Bubble Privacy Rules Are Business Logic — Here's How to Translate Them to Code
Bubble.io privacy rules do more than control access — they filter queries, enforce business logic, and shape data visibility. This guide maps every Bubble privacy rule pattern to its code equivalent: PostgreSQL Row-Level Security, API middleware, and role-based access control.
18 min read
Every migration guide tells you to translate your Bubble data model into a SQL schema and your backend workflows into background jobs. Almost none of them tell you what to do with privacy rules — and that omission causes more post-launch security bugs than any other documentation gap.
In most web frameworks, authorization is something you add on top of your data model. In Bubble, authorization is woven into the data model itself. Privacy rules do not just control who can see what — they change what data is returned by every search, every list display, and every API response.

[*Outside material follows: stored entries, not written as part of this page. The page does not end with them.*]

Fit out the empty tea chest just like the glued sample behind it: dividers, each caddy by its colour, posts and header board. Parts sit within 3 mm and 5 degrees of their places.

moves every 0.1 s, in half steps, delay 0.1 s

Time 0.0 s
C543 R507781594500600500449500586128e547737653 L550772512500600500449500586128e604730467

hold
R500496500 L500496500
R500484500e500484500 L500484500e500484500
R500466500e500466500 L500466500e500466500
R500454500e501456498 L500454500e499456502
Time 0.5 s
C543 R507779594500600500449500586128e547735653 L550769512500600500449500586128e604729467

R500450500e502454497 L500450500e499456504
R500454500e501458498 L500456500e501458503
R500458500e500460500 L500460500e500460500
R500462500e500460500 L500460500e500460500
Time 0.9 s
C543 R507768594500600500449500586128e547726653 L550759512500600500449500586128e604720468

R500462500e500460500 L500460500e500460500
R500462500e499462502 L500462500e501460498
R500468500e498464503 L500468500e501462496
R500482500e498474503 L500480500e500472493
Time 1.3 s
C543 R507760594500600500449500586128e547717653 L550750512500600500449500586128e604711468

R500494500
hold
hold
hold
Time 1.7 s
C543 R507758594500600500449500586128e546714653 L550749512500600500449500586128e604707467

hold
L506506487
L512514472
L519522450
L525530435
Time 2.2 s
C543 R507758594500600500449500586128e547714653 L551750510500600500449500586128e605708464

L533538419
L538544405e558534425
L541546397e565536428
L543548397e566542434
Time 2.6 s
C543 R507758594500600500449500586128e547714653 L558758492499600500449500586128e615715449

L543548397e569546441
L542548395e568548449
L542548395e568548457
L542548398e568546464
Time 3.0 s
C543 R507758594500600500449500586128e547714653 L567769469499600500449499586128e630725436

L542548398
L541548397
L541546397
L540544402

When you migrate without translating these rules, your new app either leaks data (no rules) or breaks features (wrong rules). This guide maps every Bubble privacy rule pattern to its code equivalent.
Privacy Rules Are Not What You Think They Are
Developers new to Bubble assume privacy rules are access control — the equivalent of middleware that checks permissions before serving a response. This is only half true. In Bubble, privacy rules have a dual function that makes them far more impactful than simple access checks.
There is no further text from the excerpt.